Synonyms: Lamp-Black, Noir De Lampe, Noir De Fumée, Noir De Houille, Russ, Lampenschwarz

When resins, resinous woods, fatty oils and fats, paraffin and paraffin oil, or coal-tar oils, are burnt with an insufficient supply of air, a considerable part of the carbon they contain may be deposited in the form of soot. This soot is not, however, pure carbon, but retains variable proportions of the tarry products of imperfect combustion or destructive distillation; these impart to lamp-black a more or less pronounced warm brownish hue, except in the cases in which it has been prepared by processes specially devised to intercept the tarry and oily products in question. Sometimes small furnaces, sometimes large lamps with long wicks are employed in its manufacture, the soot given off being collected in two or more receivers; the soot first deposited contains the larger part of the impurities. This point may be illustrated by the simple experiment of depressing a white porcelain plate into the flame of a candle; the nearer the plate to the wick, the browner will be the soot deposited.

Lamp-black carefully made is an unalterable pigment; but its employment for pictorial purposes has frequently been objected to by writers on artistic practice as tending to heaviness and opacity in the shadows.

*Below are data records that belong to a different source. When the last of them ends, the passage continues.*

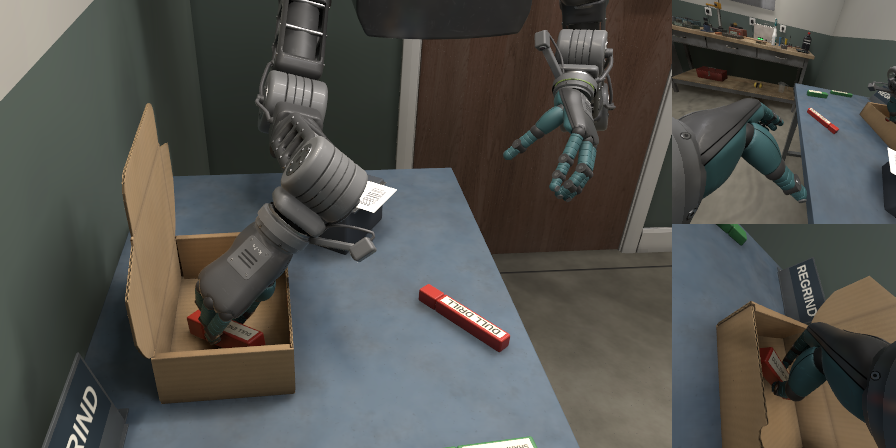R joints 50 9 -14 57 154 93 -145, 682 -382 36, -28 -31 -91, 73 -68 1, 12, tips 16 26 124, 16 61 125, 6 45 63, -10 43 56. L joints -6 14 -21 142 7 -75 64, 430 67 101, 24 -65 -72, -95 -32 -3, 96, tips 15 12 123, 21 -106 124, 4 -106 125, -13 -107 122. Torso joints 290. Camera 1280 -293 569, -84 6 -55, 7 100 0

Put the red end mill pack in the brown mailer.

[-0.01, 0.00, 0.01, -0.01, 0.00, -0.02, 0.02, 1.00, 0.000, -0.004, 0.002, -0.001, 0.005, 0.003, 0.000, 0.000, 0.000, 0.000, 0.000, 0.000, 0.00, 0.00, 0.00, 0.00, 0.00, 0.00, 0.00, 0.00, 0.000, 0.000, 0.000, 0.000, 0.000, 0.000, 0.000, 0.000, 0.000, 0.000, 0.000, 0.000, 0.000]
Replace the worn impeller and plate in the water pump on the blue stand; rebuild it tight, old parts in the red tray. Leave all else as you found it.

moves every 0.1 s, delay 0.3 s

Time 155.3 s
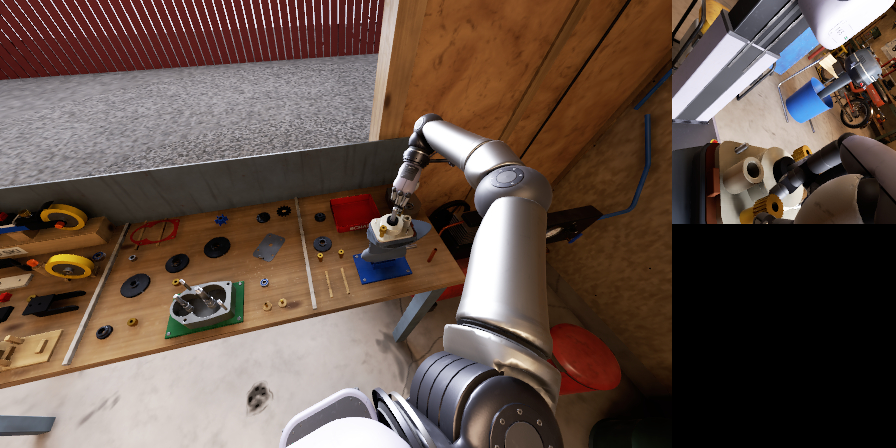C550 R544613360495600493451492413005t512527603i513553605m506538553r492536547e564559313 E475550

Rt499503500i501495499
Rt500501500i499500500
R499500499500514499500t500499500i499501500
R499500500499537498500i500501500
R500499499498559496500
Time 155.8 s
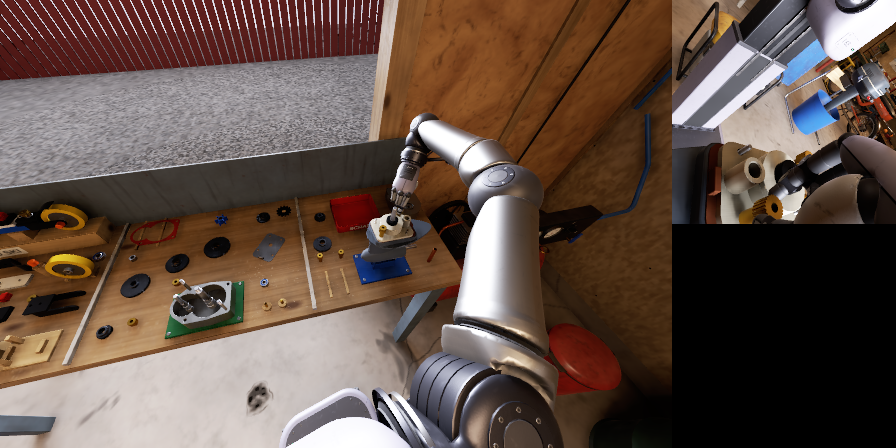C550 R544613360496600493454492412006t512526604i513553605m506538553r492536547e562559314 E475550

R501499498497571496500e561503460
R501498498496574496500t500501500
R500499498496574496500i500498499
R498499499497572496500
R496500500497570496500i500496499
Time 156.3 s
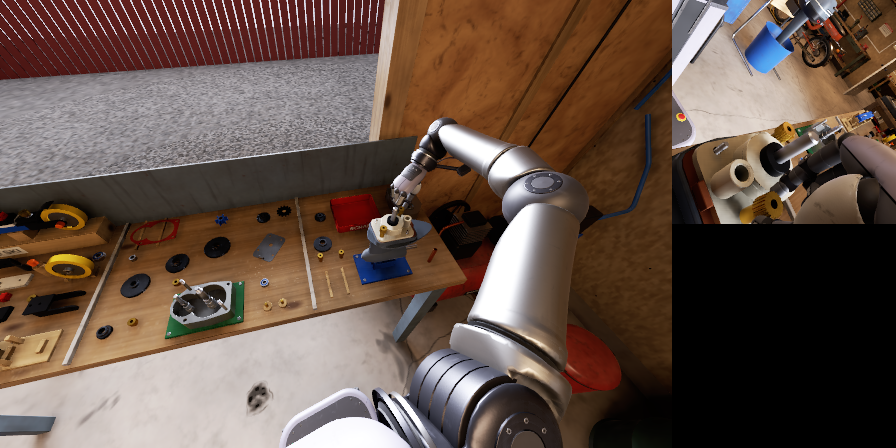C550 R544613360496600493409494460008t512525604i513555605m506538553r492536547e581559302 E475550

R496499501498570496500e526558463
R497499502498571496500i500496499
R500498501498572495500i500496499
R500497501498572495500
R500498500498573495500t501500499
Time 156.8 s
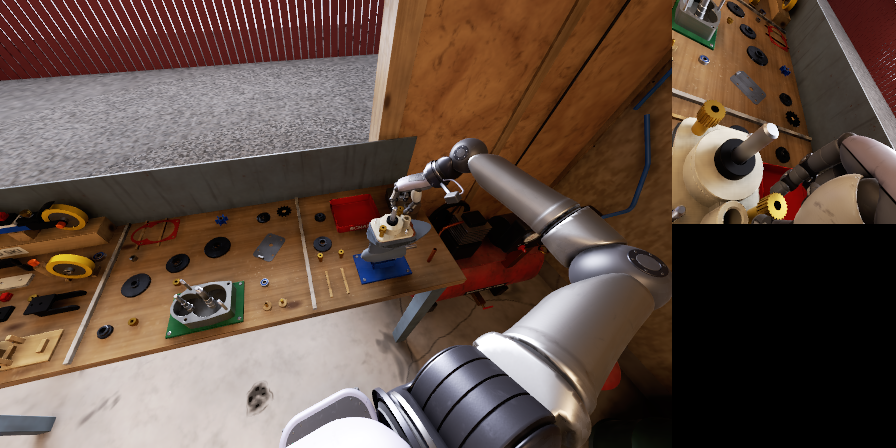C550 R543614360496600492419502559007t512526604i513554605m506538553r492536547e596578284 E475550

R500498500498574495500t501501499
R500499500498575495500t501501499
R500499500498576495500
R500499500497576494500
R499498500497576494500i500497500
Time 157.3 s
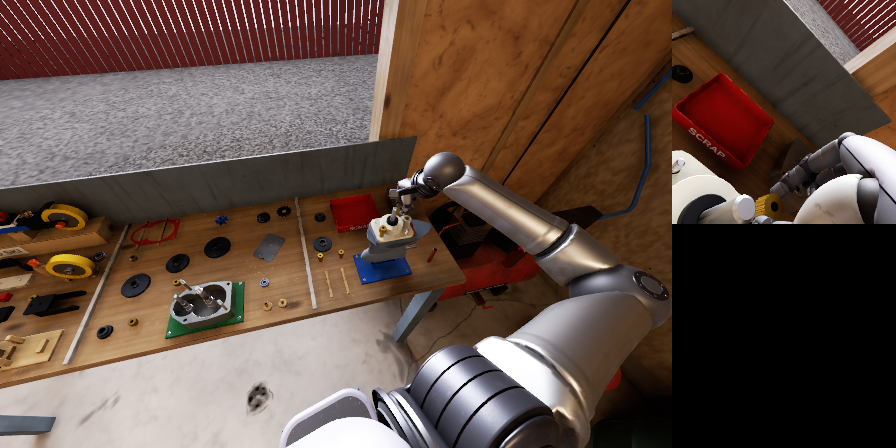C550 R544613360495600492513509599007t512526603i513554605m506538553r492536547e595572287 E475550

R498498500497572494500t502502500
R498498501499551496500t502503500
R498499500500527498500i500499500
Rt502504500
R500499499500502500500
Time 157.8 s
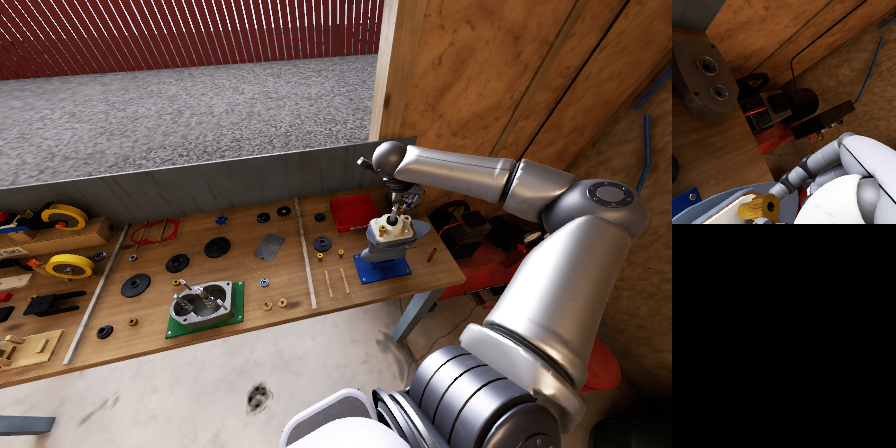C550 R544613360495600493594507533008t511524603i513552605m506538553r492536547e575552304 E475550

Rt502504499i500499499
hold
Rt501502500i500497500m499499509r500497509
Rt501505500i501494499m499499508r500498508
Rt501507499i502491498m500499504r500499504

With the exception of a few pigments of organic origin, which in water-colour painting have a tendency to cede some of their colouring matter to any kind of carbonaceous black, lamp-black exerts no injurious influence upon any pigments which are stable when used alone.

Numerous carbonaceous substances have been used as black or brown-black pigments. Amongst these anthracite and common bituminous coal may be named. Van Man-der and De Mayerne both mention forge or pit coal. Black shales and black slates have long been employed in the preparation of dark grey pigments. These minerals owe their colour in part to carbon or compounds of carbon, in part to very finely divided iron pyrites. They are permanent, so far as the carbon present is concerned.